Pada gilirannya umat Islam dipermainkan oleh orang kafir. Sekalipun umat Islam menjadi warga mayoritas, tapi dalam kehidupan berbangsa dan bernegara tidak punya wibawa. Seorang Ahok yang bermulut keji, berasal dari etnis dan agama minoritas saja berani mempermainkan umat Islam, dengan membuat kebijakan yang menyakiti perasaan umat mayoritas. Mengusir rakyat miskin dari tanah miliknya dengan alasan relokasi, kemudian menempatkan mereka di rumah susun sewa. Secara semena-mena pemprov DKI itu merampas tanah milik rakyat, katanya tanah milik negara, padahal rakyat sudah lebih dahulu ada dan tinggal di wilayah itu bahkan jauh sebelum adanya negara ini. Tapi di balik itu, dengan alasan investasi, lalu melonggarkan orang asing masuk ke dalam negeri menggantikan posisi rakyat miskin yang digusurnya.
Perilaku Ahok yang arogan, otoriter, sok bersih, menyebar fitnah dan mendapat dukungan orang-orang munafik, dan teman kafirnya, benar-benar bencana bagi negeri ini. Sekarang bermunculan teman kafirnya secara terbuka mendukung Ahok sebagai cagub DKI 2017.
Di Solo yang Walkotnya Nasrani, kantor Walkot lebih dominan digunakan untuk aktivitas Katolik. Sementara acara yang digelar umat Islam seperti halal bi halal oleh instansi di larang.

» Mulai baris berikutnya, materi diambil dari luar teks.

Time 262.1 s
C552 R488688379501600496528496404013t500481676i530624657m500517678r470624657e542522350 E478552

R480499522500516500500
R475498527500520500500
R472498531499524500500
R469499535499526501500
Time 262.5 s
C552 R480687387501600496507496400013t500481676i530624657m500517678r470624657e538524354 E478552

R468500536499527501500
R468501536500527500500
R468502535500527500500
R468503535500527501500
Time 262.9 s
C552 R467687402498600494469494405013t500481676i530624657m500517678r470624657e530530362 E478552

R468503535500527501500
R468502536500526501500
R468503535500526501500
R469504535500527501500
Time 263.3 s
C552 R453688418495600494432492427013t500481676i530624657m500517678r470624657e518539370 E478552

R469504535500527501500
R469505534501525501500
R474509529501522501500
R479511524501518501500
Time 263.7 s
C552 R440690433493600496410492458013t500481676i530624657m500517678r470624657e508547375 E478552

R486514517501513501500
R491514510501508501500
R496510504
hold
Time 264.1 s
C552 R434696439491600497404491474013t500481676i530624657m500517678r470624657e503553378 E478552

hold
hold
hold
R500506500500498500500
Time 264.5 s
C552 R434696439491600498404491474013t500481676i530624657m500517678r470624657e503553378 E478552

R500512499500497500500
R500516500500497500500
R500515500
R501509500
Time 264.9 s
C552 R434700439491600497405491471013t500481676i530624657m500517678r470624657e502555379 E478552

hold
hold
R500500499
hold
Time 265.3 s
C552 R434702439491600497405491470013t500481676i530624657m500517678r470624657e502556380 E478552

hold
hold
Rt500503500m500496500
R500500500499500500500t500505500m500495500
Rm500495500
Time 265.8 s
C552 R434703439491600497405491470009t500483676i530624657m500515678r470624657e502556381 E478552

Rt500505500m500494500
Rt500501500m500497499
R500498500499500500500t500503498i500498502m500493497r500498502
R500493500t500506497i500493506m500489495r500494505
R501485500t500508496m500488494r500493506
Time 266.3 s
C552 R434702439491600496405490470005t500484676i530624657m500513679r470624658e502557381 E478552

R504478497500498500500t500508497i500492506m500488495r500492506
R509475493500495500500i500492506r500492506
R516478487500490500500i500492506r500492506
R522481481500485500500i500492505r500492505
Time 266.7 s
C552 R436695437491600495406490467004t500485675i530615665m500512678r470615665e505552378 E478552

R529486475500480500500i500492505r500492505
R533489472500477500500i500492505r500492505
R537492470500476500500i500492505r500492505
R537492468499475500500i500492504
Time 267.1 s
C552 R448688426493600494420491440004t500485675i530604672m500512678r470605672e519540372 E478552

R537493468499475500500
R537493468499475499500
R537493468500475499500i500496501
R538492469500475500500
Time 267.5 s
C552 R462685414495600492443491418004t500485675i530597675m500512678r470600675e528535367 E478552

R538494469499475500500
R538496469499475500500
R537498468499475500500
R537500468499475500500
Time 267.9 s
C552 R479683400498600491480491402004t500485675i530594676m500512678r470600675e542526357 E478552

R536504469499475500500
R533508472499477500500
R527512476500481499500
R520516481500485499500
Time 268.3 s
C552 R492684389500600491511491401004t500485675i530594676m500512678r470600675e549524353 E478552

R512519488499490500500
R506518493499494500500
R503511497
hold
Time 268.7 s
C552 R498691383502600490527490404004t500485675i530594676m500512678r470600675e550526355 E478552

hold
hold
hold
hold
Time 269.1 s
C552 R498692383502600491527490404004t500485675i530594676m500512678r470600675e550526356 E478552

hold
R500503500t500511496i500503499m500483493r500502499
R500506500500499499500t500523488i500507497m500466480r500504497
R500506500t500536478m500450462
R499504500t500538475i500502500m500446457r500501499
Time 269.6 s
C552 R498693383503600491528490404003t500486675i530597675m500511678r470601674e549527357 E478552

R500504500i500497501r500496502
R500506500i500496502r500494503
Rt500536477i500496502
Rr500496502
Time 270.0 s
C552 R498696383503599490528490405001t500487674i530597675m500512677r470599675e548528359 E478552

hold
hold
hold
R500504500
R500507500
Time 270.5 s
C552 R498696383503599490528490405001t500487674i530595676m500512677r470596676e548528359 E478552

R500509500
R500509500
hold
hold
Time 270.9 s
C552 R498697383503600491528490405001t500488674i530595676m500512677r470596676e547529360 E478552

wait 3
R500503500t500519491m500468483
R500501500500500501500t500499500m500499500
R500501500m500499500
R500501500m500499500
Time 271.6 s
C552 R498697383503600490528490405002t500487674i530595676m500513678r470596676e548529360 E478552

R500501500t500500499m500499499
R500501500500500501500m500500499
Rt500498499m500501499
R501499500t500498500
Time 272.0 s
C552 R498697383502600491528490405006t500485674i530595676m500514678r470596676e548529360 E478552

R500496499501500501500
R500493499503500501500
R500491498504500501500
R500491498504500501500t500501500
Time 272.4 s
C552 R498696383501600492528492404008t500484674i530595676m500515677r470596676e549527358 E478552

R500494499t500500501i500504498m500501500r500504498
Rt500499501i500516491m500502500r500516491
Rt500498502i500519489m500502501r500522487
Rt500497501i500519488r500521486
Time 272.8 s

Itulah bedanya, bila orang kafir menjadi penguasa, dia menggunakan kekuasaannya untuk kepentingan agamanya. Sebaliknya orang Islam berkuasa, jadi pejabat negara, justru mengikuti pola dan cara hidup orang kafir, kemudian menjauhkan Islam dari kekuasaan. Mereka terpedaya dengan propaganda orang kafir, seperti diungkapkan dalam Al Qur’an:
“Orang-orang kafir berkata kepada orang-orang mukmin: “Wahai orang-orang mukmin, ikutilah cara hidup kami. Kami akan menanggung segala dosa kalian selama kalian mengikuti kami.” Padahal sebenarnya orang-orang kafir itu tidak sedikit pun sanggup menanggung dosa-dosa mereka sendiri. Sungguh orang-orang kafir itu berdusta. (QS Al-‘Ankabuut (29) : 12)
Akibat yang lebih serius, masuknya ideologi bathil seperti komunis dan dibiarkan oleh pengusa dengan alasan Indonesia bukan negara agama sehingga paham dan ideologi apapun berhak hidup di negeri ini. Dan hal itu telah dipersiapkan dengan mencoba mengubah pancasila konstitusional dengan pancasila personal, kembali ke pancasila 1 juni versi Bung Karno, sebagai nasakom gaya baru yang memberi peluang bangkitnya PKI. Peluangnya semakin besar, ketika sekarang tidak ada lagi kekuatan yang mampu membatalkan UU dan aturan negara yang bertentangan dengan Islam, bertentangan dengan keyakinan serta aspirasi mayoritas rakyat negeri ini. Yang terjadi justru sebaliknya, membatalkan UU dan Perda yang bernuansa syariat seperti dilakukan Mendagri Tjahyo Kumolo. Inilah bencana yang menimpa bangsa Indonesia akibat ulah para ulama dan tokoh Islam yang mengekor opini dan argumentasi ulama Yahudi dan Nasrani.
Semua ini disebabkan rusaknya aqidah dan penolakan terhadap syariat Islam, yang dilakukan oleh ulama syu’ dan pejabat-pejabat muslim di lembaga eksekutif, legislatif, yudikatif, yang dikendalikan parpol munafik.
Oleh karena itu, menjadi kewajiban orang-orang yang diamanati menjaga negeri ini, TNI dan umat Islam yang menjadi saksi kebenaran dan keadilan syariat Allah untuk mengokohkan barisan melawan musuh negara dan agama. Jangan sampai rasa takut pada manusia dan penguasa zalim menjadikan mereka berhenti memperjuangkan kebenaran dan keadilan. Munculnya kekuatan asing dengan membawa ideologi sesat dan bathil hendaknya menjadi spirit untuk bangkit memperjuangkan tegaknya keadilan berdasarkan syariat Islam.
Serial Kajian Malam Jum’at, 8 Juni 2016, di Masjid Raya Ar Rasul, Jogjakarta, bersama: Ustadz M. Thalib, Amir Majelis Mujahidin.